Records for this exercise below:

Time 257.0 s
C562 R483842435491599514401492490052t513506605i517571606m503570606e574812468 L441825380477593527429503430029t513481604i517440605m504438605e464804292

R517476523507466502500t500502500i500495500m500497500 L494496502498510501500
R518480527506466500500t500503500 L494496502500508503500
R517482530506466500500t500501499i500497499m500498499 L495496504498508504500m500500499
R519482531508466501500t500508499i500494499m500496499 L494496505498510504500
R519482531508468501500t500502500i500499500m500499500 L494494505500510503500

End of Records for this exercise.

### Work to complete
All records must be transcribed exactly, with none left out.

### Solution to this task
Time 257.0 s
C562 R483842435491599514401492490052t513506605i517571606m503570606e574812468 L441825380477593527429503430029t513481604i517440605m504438605e464804292

R517476523507466502500t500502500i500495500m500497500 L494496502498510501500
R518480527506466500500t500503500 L494496502500508503500
R517482530506466500500t500501499i500497499m500498499 L495496504498508504500m500500499
R519482531508466501500t500508499i500494499m500496499 L494496505498510504500
R519482531508468501500t500502500i500499500m500499500 L494494505500510503500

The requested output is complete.